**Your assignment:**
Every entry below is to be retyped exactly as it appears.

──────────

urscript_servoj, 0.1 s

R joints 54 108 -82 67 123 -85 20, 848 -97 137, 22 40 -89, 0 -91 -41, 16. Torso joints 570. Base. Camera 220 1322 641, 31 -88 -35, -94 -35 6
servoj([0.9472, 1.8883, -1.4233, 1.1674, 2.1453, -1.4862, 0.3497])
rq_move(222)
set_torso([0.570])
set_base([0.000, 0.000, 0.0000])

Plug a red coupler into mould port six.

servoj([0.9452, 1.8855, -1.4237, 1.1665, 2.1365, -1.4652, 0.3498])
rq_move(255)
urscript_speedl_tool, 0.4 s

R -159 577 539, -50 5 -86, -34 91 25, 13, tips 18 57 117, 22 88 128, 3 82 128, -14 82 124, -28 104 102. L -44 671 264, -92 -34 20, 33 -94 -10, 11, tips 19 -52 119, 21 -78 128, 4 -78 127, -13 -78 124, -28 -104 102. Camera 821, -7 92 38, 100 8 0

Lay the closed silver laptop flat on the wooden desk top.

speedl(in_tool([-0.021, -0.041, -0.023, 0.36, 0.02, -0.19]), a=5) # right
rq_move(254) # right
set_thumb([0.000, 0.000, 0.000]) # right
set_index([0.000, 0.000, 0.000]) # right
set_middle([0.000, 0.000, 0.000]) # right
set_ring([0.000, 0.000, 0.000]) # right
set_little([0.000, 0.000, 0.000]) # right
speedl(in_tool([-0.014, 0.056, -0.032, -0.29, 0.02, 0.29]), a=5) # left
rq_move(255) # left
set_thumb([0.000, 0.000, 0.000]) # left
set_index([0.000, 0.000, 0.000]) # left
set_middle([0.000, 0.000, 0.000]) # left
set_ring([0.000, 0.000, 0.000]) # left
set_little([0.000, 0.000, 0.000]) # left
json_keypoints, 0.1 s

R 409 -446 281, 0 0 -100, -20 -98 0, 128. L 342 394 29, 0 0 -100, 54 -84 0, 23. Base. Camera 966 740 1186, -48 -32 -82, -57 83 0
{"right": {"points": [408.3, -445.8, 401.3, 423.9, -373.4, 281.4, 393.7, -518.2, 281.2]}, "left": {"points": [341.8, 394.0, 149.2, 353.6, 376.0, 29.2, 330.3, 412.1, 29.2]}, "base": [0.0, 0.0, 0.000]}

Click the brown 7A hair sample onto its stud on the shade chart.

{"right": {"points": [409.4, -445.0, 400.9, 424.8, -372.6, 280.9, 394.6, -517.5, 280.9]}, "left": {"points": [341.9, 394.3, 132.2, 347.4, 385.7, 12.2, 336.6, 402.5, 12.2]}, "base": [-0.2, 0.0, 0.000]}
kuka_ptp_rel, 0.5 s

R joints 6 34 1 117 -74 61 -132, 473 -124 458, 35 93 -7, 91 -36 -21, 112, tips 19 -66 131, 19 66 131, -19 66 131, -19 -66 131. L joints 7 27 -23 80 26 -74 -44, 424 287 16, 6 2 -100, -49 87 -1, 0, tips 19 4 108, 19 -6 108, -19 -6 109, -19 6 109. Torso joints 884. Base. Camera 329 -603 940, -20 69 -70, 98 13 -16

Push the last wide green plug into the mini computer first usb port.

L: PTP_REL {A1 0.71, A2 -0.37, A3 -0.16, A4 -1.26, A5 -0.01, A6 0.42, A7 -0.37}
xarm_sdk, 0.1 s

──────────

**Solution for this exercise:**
urscript_servoj, 0.1 s

R joints 54 108 -82 67 123 -85 20, 848 -97 137, 22 40 -89, 0 -91 -41, 16. Torso joints 570. Base. Camera 220 1322 641, 31 -88 -35, -94 -35 6
servoj([0.9472, 1.8883, -1.4233, 1.1674, 2.1453, -1.4862, 0.3497])
rq_move(222)
set_torso([0.570])
set_base([0.000, 0.000, 0.0000])

Plug a red coupler into mould port six.

servoj([0.9452, 1.8855, -1.4237, 1.1665, 2.1365, -1.4652, 0.3498])
rq_move(255)
urscript_speedl_tool, 0.4 s

R -159 577 539, -50 5 -86, -34 91 25, 13, tips 18 57 117, 22 88 128, 3 82 128, -14 82 124, -28 104 102. L -44 671 264, -92 -34 20, 33 -94 -10, 11, tips 19 -52 119, 21 -78 128, 4 -78 127, -13 -78 124, -28 -104 102. Camera 821, -7 92 38, 100 8 0

Lay the closed silver laptop flat on the wooden desk top.

speedl(in_tool([-0.021, -0.041, -0.023, 0.36, 0.02, -0.19]), a=5) # right
rq_move(254) # right
set_thumb([0.000, 0.000, 0.000]) # right
set_index([0.000, 0.000, 0.000]) # right
set_middle([0.000, 0.000, 0.000]) # right
set_ring([0.000, 0.000, 0.000]) # right
set_little([0.000, 0.000, 0.000]) # right
speedl(in_tool([-0.014, 0.056, -0.032, -0.29, 0.02, 0.29]), a=5) # left
rq_move(255) # left
set_thumb([0.000, 0.000, 0.000]) # left
set_index([0.000, 0.000, 0.000]) # left
set_middle([0.000, 0.000, 0.000]) # left
set_ring([0.000, 0.000, 0.000]) # left
set_little([0.000, 0.000, 0.000]) # left
json_keypoints, 0.1 s

R 409 -446 281, 0 0 -100, -20 -98 0, 128. L 342 394 29, 0 0 -100, 54 -84 0, 23. Base. Camera 966 740 1186, -48 -32 -82, -57 83 0
{"right": {"points": [408.3, -445.8, 401.3, 423.9, -373.4, 281.4, 393.7, -518.2, 281.2]}, "left": {"points": [341.8, 394.0, 149.2, 353.6, 376.0, 29.2, 330.3, 412.1, 29.2]}, "base": [0.0, 0.0, 0.000]}

Click the brown 7A hair sample onto its stud on the shade chart.

{"right": {"points": [409.4, -445.0, 400.9, 424.8, -372.6, 280.9, 394.6, -517.5, 280.9]}, "left": {"points": [341.9, 394.3, 132.2, 347.4, 385.7, 12.2, 336.6, 402.5, 12.2]}, "base": [-0.2, 0.0, 0.000]}
kuka_ptp_rel, 0.5 s

R joints 6 34 1 117 -74 61 -132, 473 -124 458, 35 93 -7, 91 -36 -21, 112, tips 19 -66 131, 19 66 131, -19 66 131, -19 -66 131. L joints 7 27 -23 80 26 -74 -44, 424 287 16, 6 2 -100, -49 87 -1, 0, tips 19 4 108, 19 -6 108, -19 -6 109, -19 6 109. Torso joints 884. Base. Camera 329 -603 940, -20 69 -70, 98 13 -16

Push the last wide green plug into the mini computer first usb port.

L: PTP_REL {A1 0.71, A2 -0.37, A3 -0.16, A4 -1.26, A5 -0.01, A6 0.42, A7 -0.37}
xarm_sdk, 0.1 s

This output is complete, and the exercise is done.